No city in America has as eclectic, idiosyncratic, and downright delicious food a culinary heritage as New Orleans, Louisiana. The local dishes are as diverse and colorful as the people who call this place home. It can be hard for tourists to know where to start.
Here, then, are some of the absolute best, can’t-miss, must-try, no-if-and-or-buts-about-it, essential NOLA food items that everyone should try before they shuffle lose this mortal coil.
Gumbo at Galatoire’s
Few dishes are as iconic to the NOLA culinary scene as gumbo. A synthesis of diverse influences, from Choctaw ingredients to Creole roux, gumbo takes its name from the African word for okra and, as such, features stewed rice as its starting point. From there, chefs add in either fowl, andouille, or seafood, plus veggies and seasonings, to create a hearty, flavorful soup that has sent more than one visiting Yankee in search of New Orleans houses for sale.
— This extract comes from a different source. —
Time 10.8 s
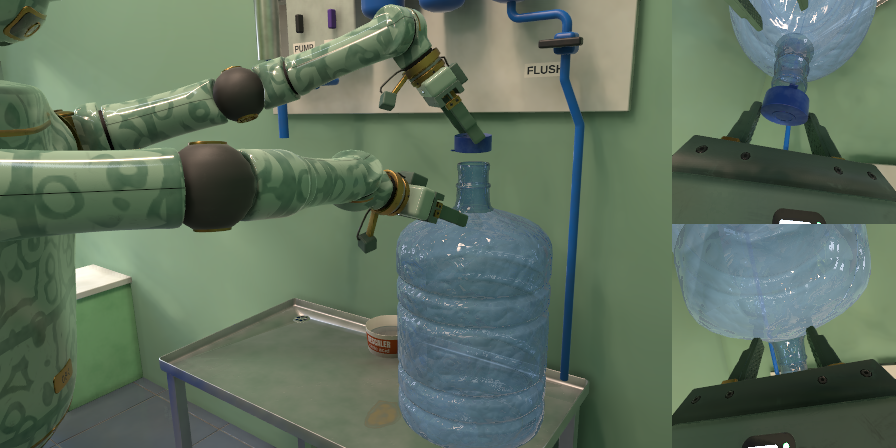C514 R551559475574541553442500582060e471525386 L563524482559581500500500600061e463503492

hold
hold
Some of the best gumbo in the city can be found at historic Galatoire’s, a NOLA staple since 1905. There, diners can enjoy a duck and andouille gumbo or a seafood version featuring fresh-caught shrimp, oysters, and shellfish.
Jambalaya at Coop’s Place
Out-of-towners sometimes get jambalaya confused with gumbo, but once you try both for yourself, your taste buds will never forget the difference. A uniquely Louisiana take on paella with influences from French cooking techniques, jambalaya uses some of the same ingredients as gumbo, but heavily incorporates rice, along with bell peppers, garlic, and onion to create a thick, tomato-based casserole that is sure to stick to your ribs.
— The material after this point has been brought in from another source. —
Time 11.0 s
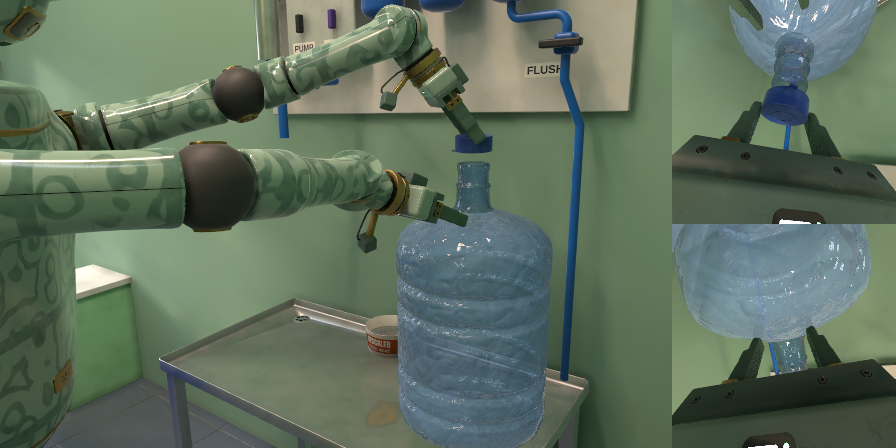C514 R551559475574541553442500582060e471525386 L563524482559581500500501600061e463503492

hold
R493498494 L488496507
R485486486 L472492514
Foodies looking for a truly great jambalaya can get their fix at any hour of the day, even late at night, thanks to the insomniacs at Coop’s Place. This restaurant’s take on the classic dish includes boneless rabbit, smoked pork sausage, and Cajun-style ham, otherwise known as tasso.
Po’boys at Parkway Bakery
For those who prefer to eat with their hands instead of a spoon or fork, NOLA’s signature po’boy sandwiches are just what the doctor ordered. Then again, you might need a few extra hands to keep the sheer amount of goodies these overflowing Depression-era delicacies are packed with. Served on crunchy-on-the-outside, fluffy-on-the-inside French baguette split down the middle, every po’boy is a little different, but most contain roast beef or fried seafood, plus traditional sandwich fixings.
If you’re having trouble deciding, the century-old Parkway Bakery’s menu won’t help narrow things down, but it will open your eyes to the possibilities. Po’boy variations here include ones stuffed with buttery Creole BBQ shrimp, locally caught catfish, and even alligators.